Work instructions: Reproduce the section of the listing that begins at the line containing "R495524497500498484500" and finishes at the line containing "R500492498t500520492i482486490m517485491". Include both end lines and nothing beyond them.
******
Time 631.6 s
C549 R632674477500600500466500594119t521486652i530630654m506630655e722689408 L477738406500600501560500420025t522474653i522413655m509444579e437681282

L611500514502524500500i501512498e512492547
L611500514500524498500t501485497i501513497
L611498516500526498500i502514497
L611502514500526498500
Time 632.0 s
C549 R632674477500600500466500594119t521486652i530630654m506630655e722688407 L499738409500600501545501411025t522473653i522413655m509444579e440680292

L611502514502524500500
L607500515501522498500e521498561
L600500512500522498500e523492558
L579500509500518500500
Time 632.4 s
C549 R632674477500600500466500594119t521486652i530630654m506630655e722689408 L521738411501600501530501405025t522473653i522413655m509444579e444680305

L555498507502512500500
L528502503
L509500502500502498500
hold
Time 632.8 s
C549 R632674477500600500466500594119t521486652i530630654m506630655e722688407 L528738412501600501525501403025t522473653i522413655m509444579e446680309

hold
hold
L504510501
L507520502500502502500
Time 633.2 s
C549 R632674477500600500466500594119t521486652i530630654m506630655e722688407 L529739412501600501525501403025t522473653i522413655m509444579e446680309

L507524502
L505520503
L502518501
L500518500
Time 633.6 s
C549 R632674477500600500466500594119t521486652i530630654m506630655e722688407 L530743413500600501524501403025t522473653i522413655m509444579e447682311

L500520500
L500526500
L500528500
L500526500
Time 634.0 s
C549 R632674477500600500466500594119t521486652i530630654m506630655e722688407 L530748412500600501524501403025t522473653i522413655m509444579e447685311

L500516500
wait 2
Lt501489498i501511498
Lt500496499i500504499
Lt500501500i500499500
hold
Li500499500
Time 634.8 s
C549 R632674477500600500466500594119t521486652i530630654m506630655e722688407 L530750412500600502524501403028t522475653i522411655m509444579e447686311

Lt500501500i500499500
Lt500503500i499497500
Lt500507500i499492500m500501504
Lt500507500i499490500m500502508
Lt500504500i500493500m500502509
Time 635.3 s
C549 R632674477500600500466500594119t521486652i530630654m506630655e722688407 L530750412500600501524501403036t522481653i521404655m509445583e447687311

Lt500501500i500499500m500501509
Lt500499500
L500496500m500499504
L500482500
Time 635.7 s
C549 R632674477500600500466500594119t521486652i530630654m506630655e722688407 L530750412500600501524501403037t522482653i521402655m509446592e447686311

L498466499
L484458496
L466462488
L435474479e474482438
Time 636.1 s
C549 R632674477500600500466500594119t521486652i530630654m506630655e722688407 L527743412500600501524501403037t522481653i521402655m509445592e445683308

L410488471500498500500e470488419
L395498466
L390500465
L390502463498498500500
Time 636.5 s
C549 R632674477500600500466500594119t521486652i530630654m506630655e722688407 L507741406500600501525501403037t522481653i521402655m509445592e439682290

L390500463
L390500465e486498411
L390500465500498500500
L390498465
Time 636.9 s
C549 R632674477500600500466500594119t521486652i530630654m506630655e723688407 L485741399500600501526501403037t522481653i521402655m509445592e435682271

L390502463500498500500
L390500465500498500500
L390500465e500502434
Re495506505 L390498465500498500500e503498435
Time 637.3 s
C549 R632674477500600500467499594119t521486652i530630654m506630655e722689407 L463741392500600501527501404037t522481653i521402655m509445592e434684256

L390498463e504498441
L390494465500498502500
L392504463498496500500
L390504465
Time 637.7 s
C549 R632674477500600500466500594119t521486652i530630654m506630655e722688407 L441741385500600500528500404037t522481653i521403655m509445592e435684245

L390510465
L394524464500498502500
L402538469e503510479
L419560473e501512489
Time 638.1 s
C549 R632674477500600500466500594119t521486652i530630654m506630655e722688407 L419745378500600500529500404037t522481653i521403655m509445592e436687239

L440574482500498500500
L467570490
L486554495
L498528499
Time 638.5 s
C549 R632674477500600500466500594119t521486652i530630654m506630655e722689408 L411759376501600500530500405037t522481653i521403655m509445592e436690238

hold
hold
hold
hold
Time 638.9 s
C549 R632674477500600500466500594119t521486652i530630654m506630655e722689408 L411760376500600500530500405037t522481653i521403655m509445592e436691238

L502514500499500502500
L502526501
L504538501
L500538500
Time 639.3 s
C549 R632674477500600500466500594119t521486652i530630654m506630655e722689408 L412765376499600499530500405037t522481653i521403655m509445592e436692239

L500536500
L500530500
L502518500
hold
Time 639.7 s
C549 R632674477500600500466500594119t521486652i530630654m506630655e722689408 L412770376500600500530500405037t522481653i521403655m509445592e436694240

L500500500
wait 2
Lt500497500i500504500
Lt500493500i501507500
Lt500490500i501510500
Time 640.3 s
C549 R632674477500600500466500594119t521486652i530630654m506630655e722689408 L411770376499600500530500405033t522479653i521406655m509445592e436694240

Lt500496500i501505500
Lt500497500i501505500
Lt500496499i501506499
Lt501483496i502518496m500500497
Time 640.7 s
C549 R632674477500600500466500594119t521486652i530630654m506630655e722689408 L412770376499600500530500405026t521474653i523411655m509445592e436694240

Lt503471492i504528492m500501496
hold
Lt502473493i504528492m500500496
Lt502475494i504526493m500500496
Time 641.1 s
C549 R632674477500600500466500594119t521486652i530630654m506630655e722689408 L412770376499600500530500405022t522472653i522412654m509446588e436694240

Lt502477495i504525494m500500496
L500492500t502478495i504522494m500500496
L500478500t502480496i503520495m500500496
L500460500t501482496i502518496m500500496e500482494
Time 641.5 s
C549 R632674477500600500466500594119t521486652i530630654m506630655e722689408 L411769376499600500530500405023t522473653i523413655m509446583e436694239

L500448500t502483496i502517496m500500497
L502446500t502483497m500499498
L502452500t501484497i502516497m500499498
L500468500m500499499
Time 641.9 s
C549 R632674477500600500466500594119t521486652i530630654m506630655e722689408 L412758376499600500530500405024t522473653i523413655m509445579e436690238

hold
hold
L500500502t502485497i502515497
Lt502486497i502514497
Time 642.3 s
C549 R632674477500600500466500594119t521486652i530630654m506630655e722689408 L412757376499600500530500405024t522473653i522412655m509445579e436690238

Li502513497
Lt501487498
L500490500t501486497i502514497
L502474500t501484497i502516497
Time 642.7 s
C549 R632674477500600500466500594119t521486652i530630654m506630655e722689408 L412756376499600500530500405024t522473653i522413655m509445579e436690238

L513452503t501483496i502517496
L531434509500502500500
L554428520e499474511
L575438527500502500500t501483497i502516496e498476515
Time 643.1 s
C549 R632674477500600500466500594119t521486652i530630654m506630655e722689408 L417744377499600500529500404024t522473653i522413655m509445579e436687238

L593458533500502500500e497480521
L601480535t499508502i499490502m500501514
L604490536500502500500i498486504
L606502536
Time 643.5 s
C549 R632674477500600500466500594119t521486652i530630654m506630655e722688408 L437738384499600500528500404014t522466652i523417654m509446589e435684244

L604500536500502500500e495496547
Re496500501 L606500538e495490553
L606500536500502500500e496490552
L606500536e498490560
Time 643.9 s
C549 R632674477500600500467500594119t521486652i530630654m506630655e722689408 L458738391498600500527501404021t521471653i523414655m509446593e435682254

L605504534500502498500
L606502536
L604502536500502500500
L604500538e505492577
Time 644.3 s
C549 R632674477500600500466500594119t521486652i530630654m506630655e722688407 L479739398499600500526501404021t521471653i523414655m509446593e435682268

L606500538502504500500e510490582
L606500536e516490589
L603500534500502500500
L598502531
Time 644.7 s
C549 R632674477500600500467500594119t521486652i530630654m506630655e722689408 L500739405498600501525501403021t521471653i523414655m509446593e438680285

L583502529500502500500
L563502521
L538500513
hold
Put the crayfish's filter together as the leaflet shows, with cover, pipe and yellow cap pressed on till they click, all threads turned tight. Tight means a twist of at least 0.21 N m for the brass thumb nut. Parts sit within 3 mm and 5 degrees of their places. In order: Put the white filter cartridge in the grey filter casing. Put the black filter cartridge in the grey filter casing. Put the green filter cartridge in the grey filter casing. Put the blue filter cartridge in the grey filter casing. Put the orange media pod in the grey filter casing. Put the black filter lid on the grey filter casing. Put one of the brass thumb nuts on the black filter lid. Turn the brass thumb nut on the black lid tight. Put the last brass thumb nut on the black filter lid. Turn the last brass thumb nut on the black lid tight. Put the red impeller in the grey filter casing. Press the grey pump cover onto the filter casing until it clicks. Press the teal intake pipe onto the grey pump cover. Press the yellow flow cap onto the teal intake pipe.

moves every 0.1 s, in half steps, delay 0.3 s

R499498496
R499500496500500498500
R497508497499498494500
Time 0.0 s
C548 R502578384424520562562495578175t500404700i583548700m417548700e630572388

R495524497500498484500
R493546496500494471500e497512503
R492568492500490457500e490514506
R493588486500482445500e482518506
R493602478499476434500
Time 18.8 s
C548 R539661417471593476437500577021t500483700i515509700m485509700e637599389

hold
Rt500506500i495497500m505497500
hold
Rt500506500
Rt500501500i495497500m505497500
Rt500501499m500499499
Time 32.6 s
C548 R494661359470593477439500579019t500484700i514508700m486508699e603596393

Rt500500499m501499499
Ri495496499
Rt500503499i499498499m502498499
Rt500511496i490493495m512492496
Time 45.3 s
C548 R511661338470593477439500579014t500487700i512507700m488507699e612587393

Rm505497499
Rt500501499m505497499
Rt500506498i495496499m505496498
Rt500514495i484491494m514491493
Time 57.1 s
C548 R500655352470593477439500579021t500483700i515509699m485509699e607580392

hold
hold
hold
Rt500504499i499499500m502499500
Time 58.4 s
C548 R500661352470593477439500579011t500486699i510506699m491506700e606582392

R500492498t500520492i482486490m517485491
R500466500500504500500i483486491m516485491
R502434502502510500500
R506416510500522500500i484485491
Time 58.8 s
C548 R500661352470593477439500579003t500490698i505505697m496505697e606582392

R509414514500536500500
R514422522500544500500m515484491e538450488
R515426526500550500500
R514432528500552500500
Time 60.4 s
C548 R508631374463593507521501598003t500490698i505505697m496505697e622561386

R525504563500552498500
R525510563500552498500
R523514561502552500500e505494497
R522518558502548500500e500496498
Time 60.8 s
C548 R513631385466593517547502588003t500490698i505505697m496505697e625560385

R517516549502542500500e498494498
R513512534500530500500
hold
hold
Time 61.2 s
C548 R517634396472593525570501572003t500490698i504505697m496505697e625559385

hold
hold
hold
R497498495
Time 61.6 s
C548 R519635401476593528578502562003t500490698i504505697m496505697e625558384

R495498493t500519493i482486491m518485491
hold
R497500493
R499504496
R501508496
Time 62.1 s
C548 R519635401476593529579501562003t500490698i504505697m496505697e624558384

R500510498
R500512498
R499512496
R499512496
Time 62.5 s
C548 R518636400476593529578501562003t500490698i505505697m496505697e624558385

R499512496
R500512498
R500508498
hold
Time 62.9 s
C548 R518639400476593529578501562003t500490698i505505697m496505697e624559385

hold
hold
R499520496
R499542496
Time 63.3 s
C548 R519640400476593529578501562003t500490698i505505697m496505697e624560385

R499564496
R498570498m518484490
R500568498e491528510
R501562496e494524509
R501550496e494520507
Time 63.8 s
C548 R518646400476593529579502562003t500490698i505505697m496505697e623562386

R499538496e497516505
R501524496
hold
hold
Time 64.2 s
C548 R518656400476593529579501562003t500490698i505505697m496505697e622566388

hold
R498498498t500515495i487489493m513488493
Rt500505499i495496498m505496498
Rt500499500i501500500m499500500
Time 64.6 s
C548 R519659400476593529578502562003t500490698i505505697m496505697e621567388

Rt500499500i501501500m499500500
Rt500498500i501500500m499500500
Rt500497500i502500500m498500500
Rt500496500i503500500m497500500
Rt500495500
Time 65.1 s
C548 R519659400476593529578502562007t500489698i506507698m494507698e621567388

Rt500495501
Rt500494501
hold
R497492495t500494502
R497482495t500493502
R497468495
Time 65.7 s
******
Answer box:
R495524497500498484500
R493546496500494471500e497512503
R492568492500490457500e490514506
R493588486500482445500e482518506
R493602478499476434500
Time 18.8 s
C548 R539661417471593476437500577021t500483700i515509700m485509700e637599389

hold
Rt500506500i495497500m505497500
hold
Rt500506500
Rt500501500i495497500m505497500
Rt500501499m500499499
Time 32.6 s
C548 R494661359470593477439500579019t500484700i514508700m486508699e603596393

Rt500500499m501499499
Ri495496499
Rt500503499i499498499m502498499
Rt500511496i490493495m512492496
Time 45.3 s
C548 R511661338470593477439500579014t500487700i512507700m488507699e612587393

Rm505497499
Rt500501499m505497499
Rt500506498i495496499m505496498
Rt500514495i484491494m514491493
Time 57.1 s
C548 R500655352470593477439500579021t500483700i515509699m485509699e607580392

hold
hold
hold
Rt500504499i499499500m502499500
Time 58.4 s
C548 R500661352470593477439500579011t500486699i510506699m491506700e606582392

R500492498t500520492i482486490m517485491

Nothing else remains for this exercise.